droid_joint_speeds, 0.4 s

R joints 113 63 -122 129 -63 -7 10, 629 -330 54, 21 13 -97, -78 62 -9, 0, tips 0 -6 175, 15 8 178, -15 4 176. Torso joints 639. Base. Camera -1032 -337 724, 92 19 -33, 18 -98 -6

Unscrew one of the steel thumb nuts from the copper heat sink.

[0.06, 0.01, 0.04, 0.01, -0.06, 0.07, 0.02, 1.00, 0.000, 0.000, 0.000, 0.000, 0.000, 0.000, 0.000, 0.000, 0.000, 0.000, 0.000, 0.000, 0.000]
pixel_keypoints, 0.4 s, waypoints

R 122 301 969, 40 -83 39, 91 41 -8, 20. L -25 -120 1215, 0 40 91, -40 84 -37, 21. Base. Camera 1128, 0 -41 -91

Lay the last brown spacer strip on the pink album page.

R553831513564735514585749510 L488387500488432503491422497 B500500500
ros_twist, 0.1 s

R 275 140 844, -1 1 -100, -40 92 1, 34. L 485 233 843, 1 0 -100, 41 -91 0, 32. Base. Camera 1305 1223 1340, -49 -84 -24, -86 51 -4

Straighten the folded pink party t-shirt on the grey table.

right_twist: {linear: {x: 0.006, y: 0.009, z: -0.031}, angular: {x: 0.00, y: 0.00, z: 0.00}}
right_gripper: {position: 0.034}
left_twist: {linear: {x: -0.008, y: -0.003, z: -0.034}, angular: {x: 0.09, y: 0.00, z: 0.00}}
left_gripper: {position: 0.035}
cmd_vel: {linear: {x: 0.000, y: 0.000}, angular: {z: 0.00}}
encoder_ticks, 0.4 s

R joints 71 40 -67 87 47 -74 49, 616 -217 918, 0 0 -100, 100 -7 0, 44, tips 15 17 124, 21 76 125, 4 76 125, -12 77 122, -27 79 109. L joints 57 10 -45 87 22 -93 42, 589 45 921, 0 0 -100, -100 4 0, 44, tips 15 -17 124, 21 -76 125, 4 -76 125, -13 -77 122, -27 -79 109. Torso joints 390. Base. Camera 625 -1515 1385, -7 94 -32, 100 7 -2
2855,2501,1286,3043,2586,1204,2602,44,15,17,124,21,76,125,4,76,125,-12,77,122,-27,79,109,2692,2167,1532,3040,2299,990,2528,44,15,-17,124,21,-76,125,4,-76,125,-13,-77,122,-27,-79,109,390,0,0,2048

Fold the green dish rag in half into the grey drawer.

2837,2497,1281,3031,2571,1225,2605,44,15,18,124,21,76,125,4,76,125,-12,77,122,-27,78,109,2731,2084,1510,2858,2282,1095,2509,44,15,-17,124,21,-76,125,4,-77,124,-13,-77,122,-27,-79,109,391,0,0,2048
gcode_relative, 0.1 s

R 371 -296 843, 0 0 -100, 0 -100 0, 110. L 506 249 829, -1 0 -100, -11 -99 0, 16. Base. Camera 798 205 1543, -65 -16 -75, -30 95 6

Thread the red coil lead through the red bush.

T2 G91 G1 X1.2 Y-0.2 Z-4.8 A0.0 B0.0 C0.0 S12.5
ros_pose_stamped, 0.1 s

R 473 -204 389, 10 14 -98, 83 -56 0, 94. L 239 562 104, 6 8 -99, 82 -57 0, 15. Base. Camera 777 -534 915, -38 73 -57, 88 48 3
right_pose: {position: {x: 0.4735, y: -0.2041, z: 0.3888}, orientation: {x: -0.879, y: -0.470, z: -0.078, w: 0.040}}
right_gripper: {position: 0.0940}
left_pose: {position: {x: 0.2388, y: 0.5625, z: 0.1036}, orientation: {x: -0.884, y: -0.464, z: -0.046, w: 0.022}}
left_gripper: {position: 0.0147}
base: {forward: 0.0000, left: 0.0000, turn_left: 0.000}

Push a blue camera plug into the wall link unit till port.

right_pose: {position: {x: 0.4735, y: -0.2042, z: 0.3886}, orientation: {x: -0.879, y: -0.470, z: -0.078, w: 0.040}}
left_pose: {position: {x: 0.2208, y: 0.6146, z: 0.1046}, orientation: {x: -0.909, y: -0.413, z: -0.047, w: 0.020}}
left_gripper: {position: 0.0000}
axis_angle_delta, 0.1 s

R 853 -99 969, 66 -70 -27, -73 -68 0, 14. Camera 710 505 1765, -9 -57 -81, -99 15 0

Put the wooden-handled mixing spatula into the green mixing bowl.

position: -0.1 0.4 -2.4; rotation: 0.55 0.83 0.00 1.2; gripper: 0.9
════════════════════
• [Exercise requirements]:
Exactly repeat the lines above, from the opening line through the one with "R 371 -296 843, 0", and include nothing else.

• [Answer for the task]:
droid_joint_speeds, 0.4 s

R joints 113 63 -122 129 -63 -7 10, 629 -330 54, 21 13 -97, -78 62 -9, 0, tips 0 -6 175, 15 8 178, -15 4 176. Torso joints 639. Base. Camera -1032 -337 724, 92 19 -33, 18 -98 -6

Unscrew one of the steel thumb nuts from the copper heat sink.

[0.06, 0.01, 0.04, 0.01, -0.06, 0.07, 0.02, 1.00, 0.000, 0.000, 0.000, 0.000, 0.000, 0.000, 0.000, 0.000, 0.000, 0.000, 0.000, 0.000, 0.000]
pixel_keypoints, 0.4 s, waypoints

R 122 301 969, 40 -83 39, 91 41 -8, 20. L -25 -120 1215, 0 40 91, -40 84 -37, 21. Base. Camera 1128, 0 -41 -91

Lay the last brown spacer strip on the pink album page.

R553831513564735514585749510 L488387500488432503491422497 B500500500
ros_twist, 0.1 s

R 275 140 844, -1 1 -100, -40 92 1, 34. L 485 233 843, 1 0 -100, 41 -91 0, 32. Base. Camera 1305 1223 1340, -49 -84 -24, -86 51 -4

Straighten the folded pink party t-shirt on the grey table.

right_twist: {linear: {x: 0.006, y: 0.009, z: -0.031}, angular: {x: 0.00, y: 0.00, z: 0.00}}
right_gripper: {position: 0.034}
left_twist: {linear: {x: -0.008, y: -0.003, z: -0.034}, angular: {x: 0.09, y: 0.00, z: 0.00}}
left_gripper: {position: 0.035}
cmd_vel: {linear: {x: 0.000, y: 0.000}, angular: {z: 0.00}}
encoder_ticks, 0.4 s

R joints 71 40 -67 87 47 -74 49, 616 -217 918, 0 0 -100, 100 -7 0, 44, tips 15 17 124, 21 76 125, 4 76 125, -12 77 122, -27 79 109. L joints 57 10 -45 87 22 -93 42, 589 45 921, 0 0 -100, -100 4 0, 44, tips 15 -17 124, 21 -76 125, 4 -76 125, -13 -77 122, -27 -79 109. Torso joints 390. Base. Camera 625 -1515 1385, -7 94 -32, 100 7 -2
2855,2501,1286,3043,2586,1204,2602,44,15,17,124,21,76,125,4,76,125,-12,77,122,-27,79,109,2692,2167,1532,3040,2299,990,2528,44,15,-17,124,21,-76,125,4,-76,125,-13,-77,122,-27,-79,109,390,0,0,2048

Fold the green dish rag in half into the grey drawer.

2837,2497,1281,3031,2571,1225,2605,44,15,18,124,21,76,125,4,76,125,-12,77,122,-27,78,109,2731,2084,1510,2858,2282,1095,2509,44,15,-17,124,21,-76,125,4,-77,124,-13,-77,122,-27,-79,109,391,0,0,2048
gcode_relative, 0.1 s

R 371 -296 843, 0 0 -100, 0 -100 0, 110. L 506 249 829, -1 0 -100, -11 -99 0, 16. Base. Camera 798 205 1543, -65 -16 -75, -30 95 6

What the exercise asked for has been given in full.